“Making of a Divorce Culture” Discussion
Barbara Dafoe Whitehead connotes in his opening lines that divorce has become part and parcel of Americans’ lives. This statement is undoubtedly true. A study by Bartkowski shows that nearly 40-50% of the American marriages often end up in divorce (4). This study support Whitehead’s exhortation that divorce is ingrained in American relationships, laws, novels, movies, television shows, and manners. While some people go into marriages for self-fulfillment, others go in for material gains and other reasons.

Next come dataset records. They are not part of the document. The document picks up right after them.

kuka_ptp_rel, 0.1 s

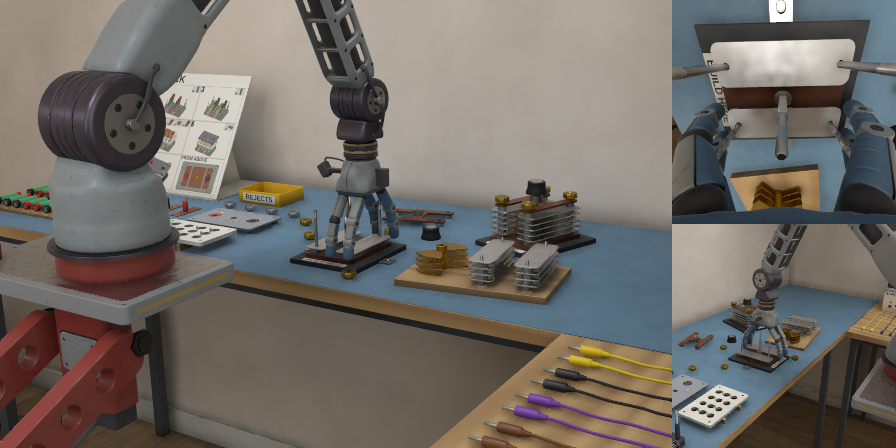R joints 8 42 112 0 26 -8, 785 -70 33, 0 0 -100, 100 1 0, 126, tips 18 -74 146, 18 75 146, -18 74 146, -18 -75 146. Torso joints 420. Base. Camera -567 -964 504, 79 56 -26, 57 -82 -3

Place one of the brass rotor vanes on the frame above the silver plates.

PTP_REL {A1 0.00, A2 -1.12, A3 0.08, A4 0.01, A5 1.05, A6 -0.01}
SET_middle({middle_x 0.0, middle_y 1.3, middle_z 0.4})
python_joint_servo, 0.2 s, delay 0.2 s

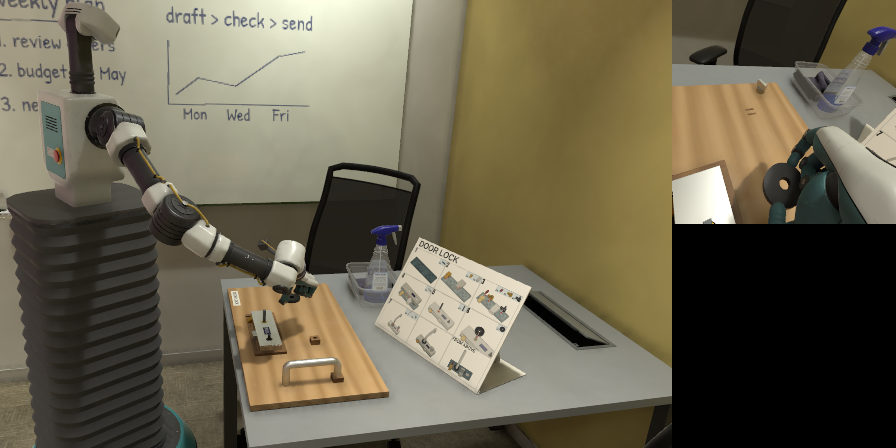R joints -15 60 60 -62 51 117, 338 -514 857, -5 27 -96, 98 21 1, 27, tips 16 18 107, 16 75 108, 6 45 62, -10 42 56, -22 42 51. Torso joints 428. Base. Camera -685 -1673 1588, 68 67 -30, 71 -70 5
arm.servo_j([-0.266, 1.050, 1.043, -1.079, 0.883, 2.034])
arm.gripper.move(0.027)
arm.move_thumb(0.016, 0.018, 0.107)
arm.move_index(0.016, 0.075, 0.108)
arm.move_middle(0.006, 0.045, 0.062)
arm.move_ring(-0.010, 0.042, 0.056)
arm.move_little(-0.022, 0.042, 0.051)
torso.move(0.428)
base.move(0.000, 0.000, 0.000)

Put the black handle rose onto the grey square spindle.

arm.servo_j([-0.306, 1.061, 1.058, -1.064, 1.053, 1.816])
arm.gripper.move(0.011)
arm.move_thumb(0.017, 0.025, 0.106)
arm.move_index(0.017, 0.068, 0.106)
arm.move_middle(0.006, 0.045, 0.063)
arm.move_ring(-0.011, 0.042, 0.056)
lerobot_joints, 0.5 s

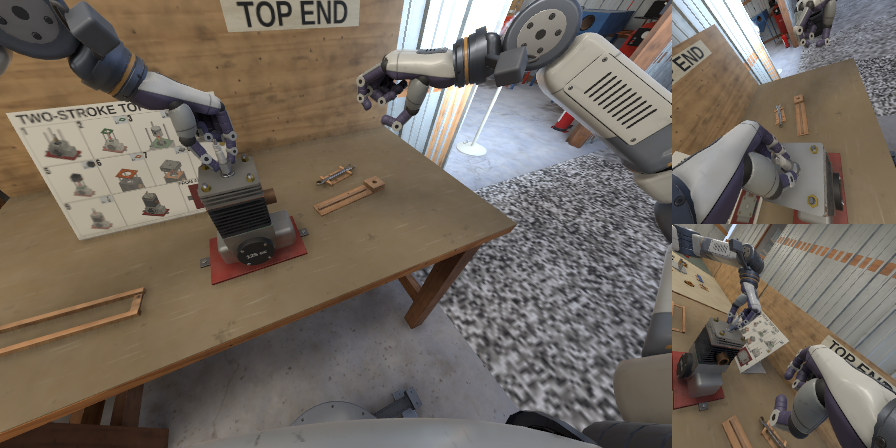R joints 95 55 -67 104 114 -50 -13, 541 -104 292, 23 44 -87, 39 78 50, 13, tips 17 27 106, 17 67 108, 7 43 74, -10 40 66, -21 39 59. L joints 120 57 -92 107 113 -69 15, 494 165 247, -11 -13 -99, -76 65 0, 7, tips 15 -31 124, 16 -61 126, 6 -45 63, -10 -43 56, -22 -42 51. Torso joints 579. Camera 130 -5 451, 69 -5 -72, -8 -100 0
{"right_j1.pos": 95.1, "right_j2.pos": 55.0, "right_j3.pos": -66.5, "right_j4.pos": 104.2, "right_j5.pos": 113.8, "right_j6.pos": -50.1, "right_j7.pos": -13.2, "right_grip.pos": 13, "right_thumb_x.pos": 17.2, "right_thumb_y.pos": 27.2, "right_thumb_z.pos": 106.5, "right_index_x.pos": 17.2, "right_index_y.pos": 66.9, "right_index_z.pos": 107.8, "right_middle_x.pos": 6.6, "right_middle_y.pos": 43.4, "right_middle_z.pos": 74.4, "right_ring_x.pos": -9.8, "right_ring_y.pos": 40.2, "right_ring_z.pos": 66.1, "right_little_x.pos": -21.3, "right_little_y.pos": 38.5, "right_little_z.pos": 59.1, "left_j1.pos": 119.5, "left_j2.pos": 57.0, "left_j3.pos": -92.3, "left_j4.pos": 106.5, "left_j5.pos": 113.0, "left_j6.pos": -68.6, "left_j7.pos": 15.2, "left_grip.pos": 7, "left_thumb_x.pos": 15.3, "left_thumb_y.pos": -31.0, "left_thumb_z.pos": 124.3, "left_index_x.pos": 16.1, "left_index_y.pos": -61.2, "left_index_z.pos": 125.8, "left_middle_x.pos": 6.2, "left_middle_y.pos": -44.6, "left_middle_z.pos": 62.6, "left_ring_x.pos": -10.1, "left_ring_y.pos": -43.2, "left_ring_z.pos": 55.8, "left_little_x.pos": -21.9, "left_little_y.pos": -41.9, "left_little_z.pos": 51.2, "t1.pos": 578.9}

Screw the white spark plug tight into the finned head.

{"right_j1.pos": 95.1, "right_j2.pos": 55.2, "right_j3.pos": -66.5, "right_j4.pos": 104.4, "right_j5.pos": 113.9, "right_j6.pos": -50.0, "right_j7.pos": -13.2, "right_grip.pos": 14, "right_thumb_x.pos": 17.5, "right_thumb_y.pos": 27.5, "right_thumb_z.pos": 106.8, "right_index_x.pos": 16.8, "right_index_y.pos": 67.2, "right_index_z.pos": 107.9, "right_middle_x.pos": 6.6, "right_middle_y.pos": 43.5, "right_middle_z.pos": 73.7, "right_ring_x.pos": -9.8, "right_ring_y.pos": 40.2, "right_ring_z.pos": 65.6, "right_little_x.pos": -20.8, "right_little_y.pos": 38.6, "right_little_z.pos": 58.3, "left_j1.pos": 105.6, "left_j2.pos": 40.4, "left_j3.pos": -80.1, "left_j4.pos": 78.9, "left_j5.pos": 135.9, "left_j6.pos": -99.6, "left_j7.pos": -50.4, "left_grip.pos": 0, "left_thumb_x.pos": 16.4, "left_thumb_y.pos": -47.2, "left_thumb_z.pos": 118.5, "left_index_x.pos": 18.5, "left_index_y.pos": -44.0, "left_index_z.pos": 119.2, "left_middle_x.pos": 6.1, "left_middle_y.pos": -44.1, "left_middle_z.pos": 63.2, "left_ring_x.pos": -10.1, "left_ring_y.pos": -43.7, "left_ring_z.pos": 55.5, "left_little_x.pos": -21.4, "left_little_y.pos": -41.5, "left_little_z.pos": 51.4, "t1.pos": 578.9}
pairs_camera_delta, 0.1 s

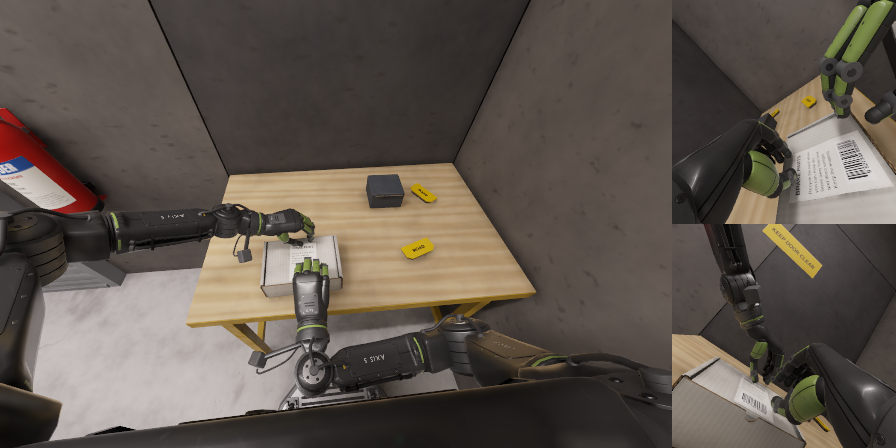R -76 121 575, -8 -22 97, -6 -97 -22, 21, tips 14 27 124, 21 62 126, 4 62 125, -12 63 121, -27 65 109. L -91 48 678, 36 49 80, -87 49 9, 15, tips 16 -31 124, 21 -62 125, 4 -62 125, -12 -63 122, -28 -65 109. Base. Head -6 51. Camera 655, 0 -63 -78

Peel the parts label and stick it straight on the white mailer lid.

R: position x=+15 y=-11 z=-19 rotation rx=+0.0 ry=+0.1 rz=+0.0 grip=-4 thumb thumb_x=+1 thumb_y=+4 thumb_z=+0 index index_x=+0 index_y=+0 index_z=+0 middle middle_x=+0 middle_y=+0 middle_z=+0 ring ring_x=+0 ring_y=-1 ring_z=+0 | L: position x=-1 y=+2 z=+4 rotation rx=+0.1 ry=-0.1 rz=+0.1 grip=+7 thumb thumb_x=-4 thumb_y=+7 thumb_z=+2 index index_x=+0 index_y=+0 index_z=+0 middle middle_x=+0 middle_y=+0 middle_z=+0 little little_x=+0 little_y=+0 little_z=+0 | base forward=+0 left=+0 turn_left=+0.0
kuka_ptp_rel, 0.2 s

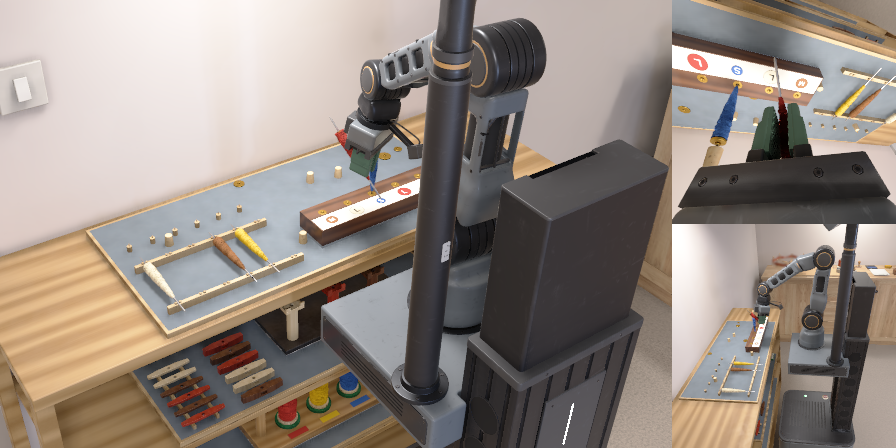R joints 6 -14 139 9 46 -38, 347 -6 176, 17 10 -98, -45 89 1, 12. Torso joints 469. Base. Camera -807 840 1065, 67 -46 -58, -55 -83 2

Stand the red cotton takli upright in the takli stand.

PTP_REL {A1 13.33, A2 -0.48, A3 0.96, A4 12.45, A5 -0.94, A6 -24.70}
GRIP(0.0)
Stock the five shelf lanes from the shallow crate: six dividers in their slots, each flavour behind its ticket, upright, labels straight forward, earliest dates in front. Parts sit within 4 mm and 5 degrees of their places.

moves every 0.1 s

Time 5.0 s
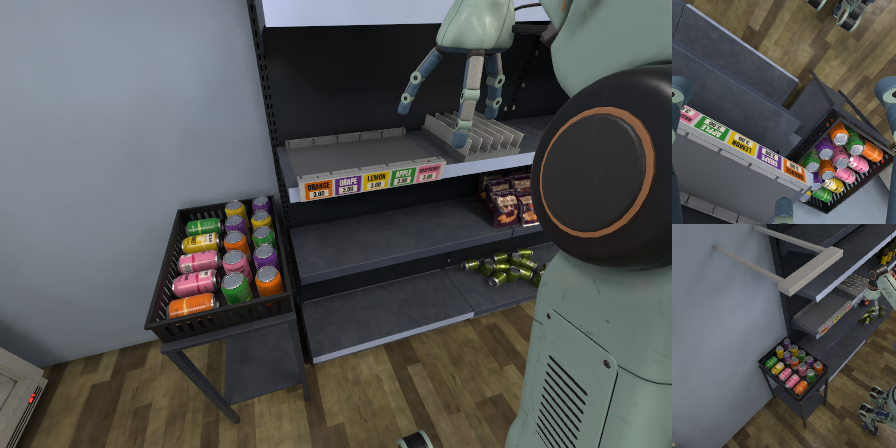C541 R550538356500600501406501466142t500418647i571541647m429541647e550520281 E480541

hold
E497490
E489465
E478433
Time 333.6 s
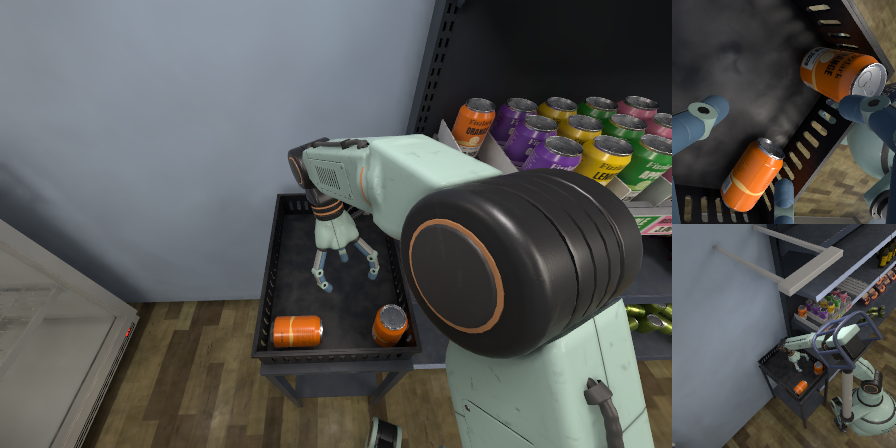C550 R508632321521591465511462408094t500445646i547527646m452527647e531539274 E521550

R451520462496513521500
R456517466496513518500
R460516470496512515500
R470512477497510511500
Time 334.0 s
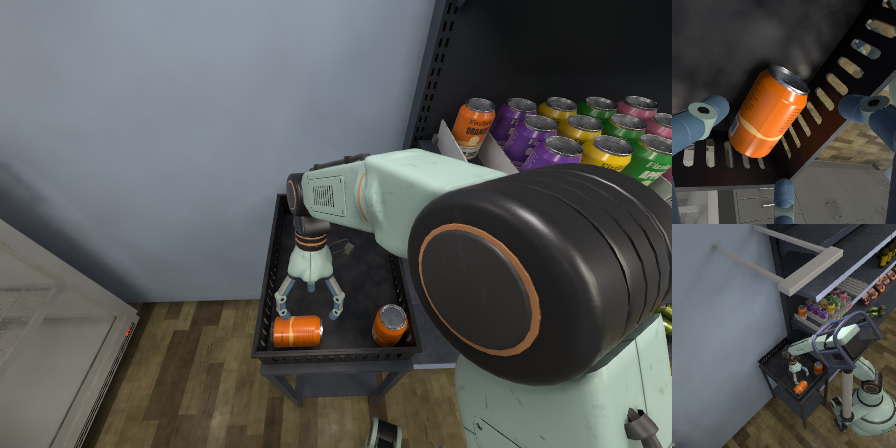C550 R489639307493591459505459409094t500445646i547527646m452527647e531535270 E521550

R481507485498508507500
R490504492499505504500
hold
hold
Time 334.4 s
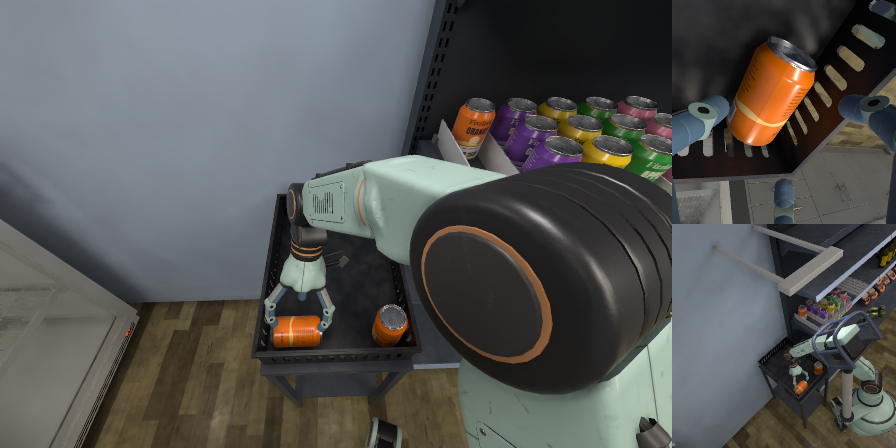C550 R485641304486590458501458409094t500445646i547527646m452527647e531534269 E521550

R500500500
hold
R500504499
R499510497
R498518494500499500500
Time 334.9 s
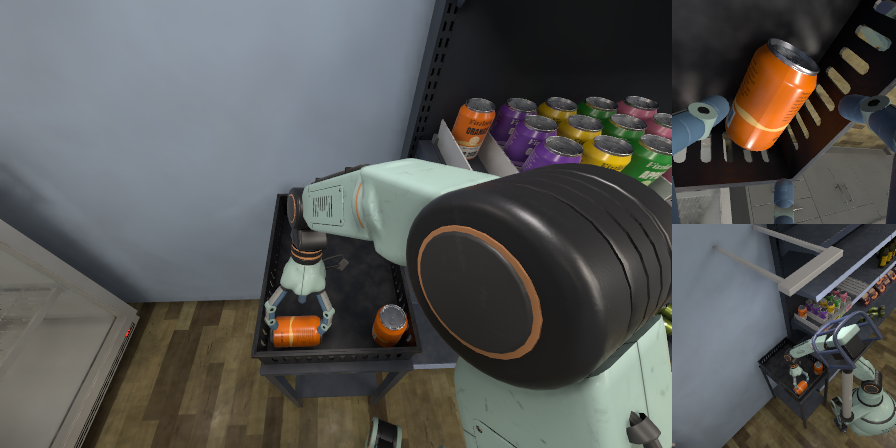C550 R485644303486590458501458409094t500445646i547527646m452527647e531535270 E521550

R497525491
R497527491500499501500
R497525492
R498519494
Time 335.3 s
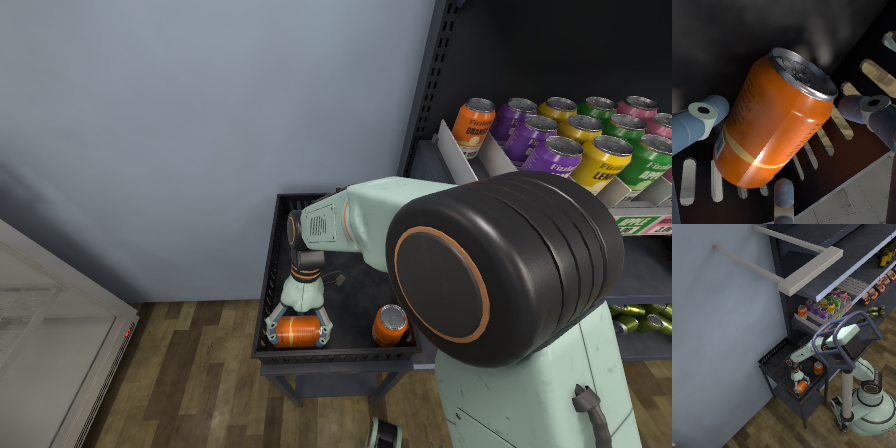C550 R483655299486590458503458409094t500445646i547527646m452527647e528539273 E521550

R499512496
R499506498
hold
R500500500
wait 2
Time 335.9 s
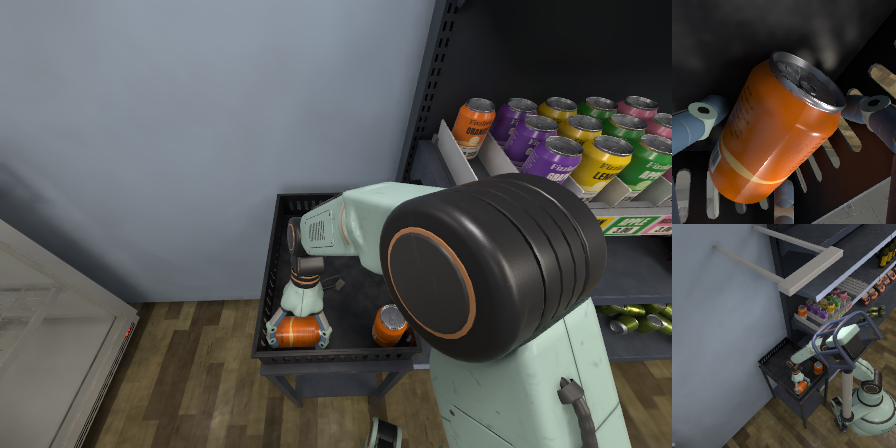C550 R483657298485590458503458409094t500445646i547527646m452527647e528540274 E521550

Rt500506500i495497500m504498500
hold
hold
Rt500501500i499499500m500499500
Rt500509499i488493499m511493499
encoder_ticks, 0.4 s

Barbra makes a shocking revelation that Americans now view marital breakups in terms of an ethic of obligation to self rather than to others. Notably, Bartkowski confirms this statement and posits that intimate relationships do not exist in a vacuum (6). Among the recognizable changes influencing marriage in the American culture is the increasing pervasiveness of individualism. As at the moment, most Americans have subordinated marriage longevity to the fulfillment of individual interests like affection and self-realization.
The argument that children feel better when one or both of their parents live a happy life after divorce is false. Indeed, many problems faced by children can be easily linked to divorce. For example, in a story written in The New York Times, Ms. Kutner had lost hope in relationships after her parents, divorced (Julien n.p.). Some long-term ne…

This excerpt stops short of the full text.